Yeah, that doesn’t look great for Zuck, who’s already facing significant backlash over his recent knee-bending to incoming President Donald Trump.
Last week, Meta announced a major revamp of its content moderation process, while also eliminating its fact-checking program, in favor an X-style Community Notes system. Meta’s approaches on both fronts have long been criticized by right-wing politicians, including Trump, and the changes do seem to align with what Trump may have requested from Zuckerberg when they met late last year, shortly after his election win.
At one stage, Trump had threatened to jail Zuckerberg for life over what he perceived as election interference, following the 2021 suspension of Trump’s Facebook account (in the wake of the Capitol Riots).

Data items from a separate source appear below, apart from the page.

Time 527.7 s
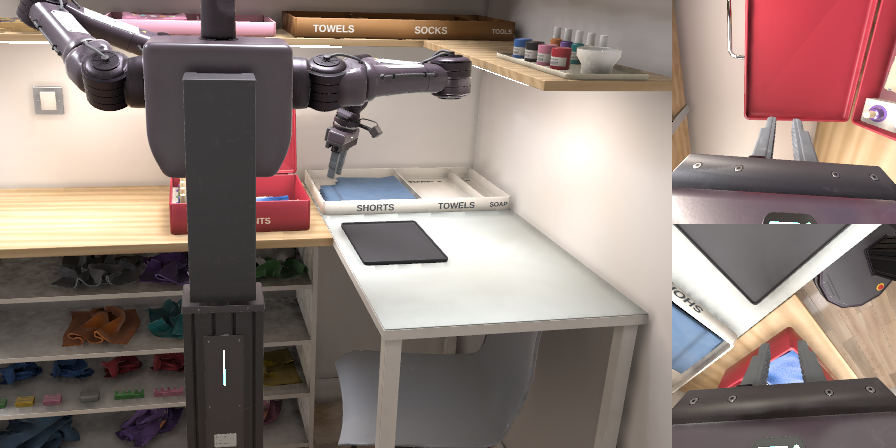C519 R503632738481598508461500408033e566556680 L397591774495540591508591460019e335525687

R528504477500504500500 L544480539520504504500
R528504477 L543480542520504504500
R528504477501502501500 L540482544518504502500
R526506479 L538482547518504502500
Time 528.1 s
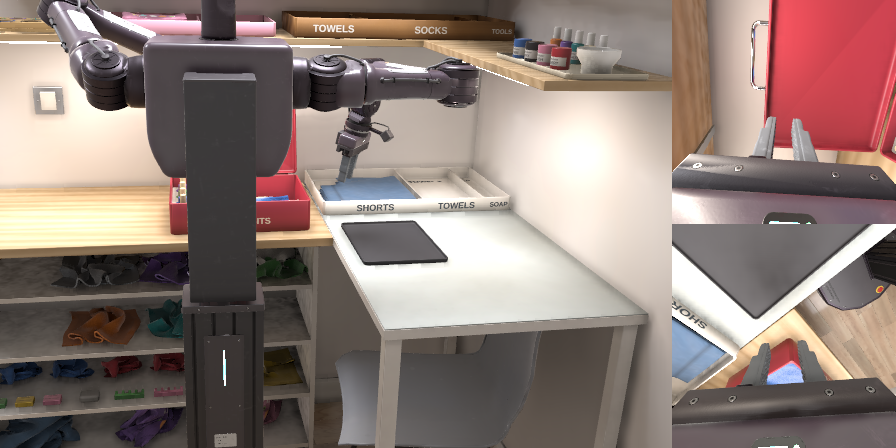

But now, Zuckerberg is seemingly making regular trips to Mar-a-Lago, Trump’s Florida home base, while Zuckerberg is also set to have a front-row seat at Trump’s inauguration ceremony next week.
The change in approach has rapidly transformed the perception of Zuckerberg, who has spent years re-shaping his public persona following the controversies of the past. Indeed, Meta changed its company name to distance itself from scandals like Cambridge Analytica, in an effort to avoid association with its previous data dealing and access issues.
Zuckerberg, too, has emerged as a more approachable, human presence in recent times. But the past two weeks have seemingly revealed, once again, that Zuckerberg values business success above all else, and that his moral stances are dictated by profit.
This latest revelation will underline this further, showing that Zuckerberg is potentially willing to undercut artists for his own business gain.
Which, I guess, is not a major revelation in the end. CEOs are responsible for business performance, and are beholden to their shareholders, so it’s not a huge surprise that they would act in the company’s interests. But there has also been a bigger push to support more ethical businesses in recent times, and revelations like this, if they’re proven correct, could have an impact.
But then again, the media cycle is much shorter than it used to be, and controversies tend to only hold for a day or so, till the next issue of the day takes over. So maybe, it’s not as big of a risk as it seems, and maybe Meta sees the eventual development of more advanced AI as more valuable than the risks of accessing a single dataset.
After all, Meta has previously argued that using any publicly available materials to train its AI tools is covered under “fair use”, a copyright clause that allows for such use in specific cases, like news reporting.
That seems like a fairly egregious misreading of that clause, but again, Meta’s legal team has been fairly audacious in its attempts to justify the company’s use of massive datasets.
Audacious, and in some respects, arrogant, knowing that it has the resources to counter legal threats into oblivion, and that the laws are not currently structured to cover uses like AI training.
That bullying approach may be more true to Meta, and Zuckerberg’s actual style, which again undermines the more relaxed persona that he’s cultivated in recent years.
At the end of the day, Zuckerberg is a capitalist, and in this sense, all we’re seeing is a businessman maximizing his opportunities. But it could, at some stage, spark a more significant backlash against Meta’s products.